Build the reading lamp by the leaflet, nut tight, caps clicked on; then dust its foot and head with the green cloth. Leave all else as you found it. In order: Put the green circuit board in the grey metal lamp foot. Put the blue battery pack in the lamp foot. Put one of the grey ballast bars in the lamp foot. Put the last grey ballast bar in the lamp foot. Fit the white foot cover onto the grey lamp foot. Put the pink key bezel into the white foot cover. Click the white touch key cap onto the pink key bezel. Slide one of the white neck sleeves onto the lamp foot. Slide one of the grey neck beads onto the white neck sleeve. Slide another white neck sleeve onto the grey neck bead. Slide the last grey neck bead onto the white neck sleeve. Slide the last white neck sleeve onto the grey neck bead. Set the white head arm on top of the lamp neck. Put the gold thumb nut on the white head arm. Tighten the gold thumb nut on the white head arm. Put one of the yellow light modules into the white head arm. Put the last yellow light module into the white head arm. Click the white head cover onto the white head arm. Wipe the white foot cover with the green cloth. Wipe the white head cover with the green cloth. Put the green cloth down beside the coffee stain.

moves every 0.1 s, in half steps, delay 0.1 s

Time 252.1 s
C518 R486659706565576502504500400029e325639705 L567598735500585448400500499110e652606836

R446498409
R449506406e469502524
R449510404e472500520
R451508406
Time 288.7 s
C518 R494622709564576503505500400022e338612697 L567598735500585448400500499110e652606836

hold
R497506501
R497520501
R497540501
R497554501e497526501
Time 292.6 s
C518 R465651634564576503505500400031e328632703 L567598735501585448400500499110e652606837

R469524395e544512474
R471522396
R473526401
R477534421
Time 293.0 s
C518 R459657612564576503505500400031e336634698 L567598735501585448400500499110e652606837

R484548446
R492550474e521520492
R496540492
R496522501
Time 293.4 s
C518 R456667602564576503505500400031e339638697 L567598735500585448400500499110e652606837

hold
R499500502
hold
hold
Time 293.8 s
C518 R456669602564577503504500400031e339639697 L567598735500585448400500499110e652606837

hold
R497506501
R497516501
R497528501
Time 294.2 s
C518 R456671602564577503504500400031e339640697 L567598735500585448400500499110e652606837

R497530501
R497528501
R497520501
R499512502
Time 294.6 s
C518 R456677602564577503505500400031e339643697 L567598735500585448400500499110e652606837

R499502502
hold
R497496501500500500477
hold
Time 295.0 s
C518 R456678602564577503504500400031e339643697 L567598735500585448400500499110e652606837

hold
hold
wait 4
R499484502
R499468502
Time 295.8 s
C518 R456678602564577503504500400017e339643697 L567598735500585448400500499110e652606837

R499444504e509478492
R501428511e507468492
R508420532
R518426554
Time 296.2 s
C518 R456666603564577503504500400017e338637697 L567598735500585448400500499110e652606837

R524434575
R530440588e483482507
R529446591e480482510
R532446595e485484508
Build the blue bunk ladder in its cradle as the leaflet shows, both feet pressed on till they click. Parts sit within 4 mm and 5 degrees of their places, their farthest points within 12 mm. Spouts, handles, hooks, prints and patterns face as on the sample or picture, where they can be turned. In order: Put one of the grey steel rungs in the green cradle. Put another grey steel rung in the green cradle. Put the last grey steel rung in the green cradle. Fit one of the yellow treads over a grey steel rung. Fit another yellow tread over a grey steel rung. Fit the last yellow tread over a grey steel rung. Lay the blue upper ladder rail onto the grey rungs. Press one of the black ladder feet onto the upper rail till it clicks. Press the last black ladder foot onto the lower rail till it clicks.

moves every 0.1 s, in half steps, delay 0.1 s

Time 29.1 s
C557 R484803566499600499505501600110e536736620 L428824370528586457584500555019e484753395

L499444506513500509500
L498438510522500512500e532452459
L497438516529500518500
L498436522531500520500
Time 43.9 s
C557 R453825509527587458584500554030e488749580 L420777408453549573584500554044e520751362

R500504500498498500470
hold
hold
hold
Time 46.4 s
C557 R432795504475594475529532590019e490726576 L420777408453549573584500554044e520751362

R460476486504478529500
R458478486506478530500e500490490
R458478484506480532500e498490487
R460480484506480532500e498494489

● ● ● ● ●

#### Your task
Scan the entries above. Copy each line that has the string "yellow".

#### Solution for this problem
Build the reading lamp by the leaflet, nut tight, caps clicked on; then dust its foot and head with the green cloth. Leave all else as you found it. In order: Put the green circuit board in the grey metal lamp foot. Put the blue battery pack in the lamp foot. Put one of the grey ballast bars in the lamp foot. Put the last grey ballast bar in the lamp foot. Fit the white foot cover onto the grey lamp foot. Put the pink key bezel into the white foot cover. Click the white touch key cap onto the pink key bezel. Slide one of the white neck sleeves onto the lamp foot. Slide one of the grey neck beads onto the white neck sleeve. Slide another white neck sleeve onto the grey neck bead. Slide the last grey neck bead onto the white neck sleeve. Slide the last white neck sleeve onto the grey neck bead. Set the white head arm on top of the lamp neck. Put the gold thumb nut on the white head arm. Tighten the gold thumb nut on the white head arm. Put one of the yellow light modules into the white head arm. Put the last yellow light module into the white head arm. Click the white head cover onto the white head arm. Wipe the white foot cover with the green cloth. Wipe the white head cover with the green cloth. Put the green cloth down beside the coffee stain.
Build the blue bunk ladder in its cradle as the leaflet shows, both feet pressed on till they click. Parts sit within 4 mm and 5 degrees of their places, their farthest points within 12 mm. Spouts, handles, hooks, prints and patterns face as on the sample or picture, where they can be turned. In order: Put one of the grey steel rungs in the green cradle. Put another grey steel rung in the green cradle. Put the last grey steel rung in the green cradle. Fit one of the yellow treads over a grey steel rung. Fit another yellow tread over a grey steel rung. Fit the last yellow tread over a grey steel rung. Lay the blue upper ladder rail onto the grey rungs. Press one of the black ladder feet onto the upper rail till it clicks. Press the last black ladder foot onto the lower rail till it clicks.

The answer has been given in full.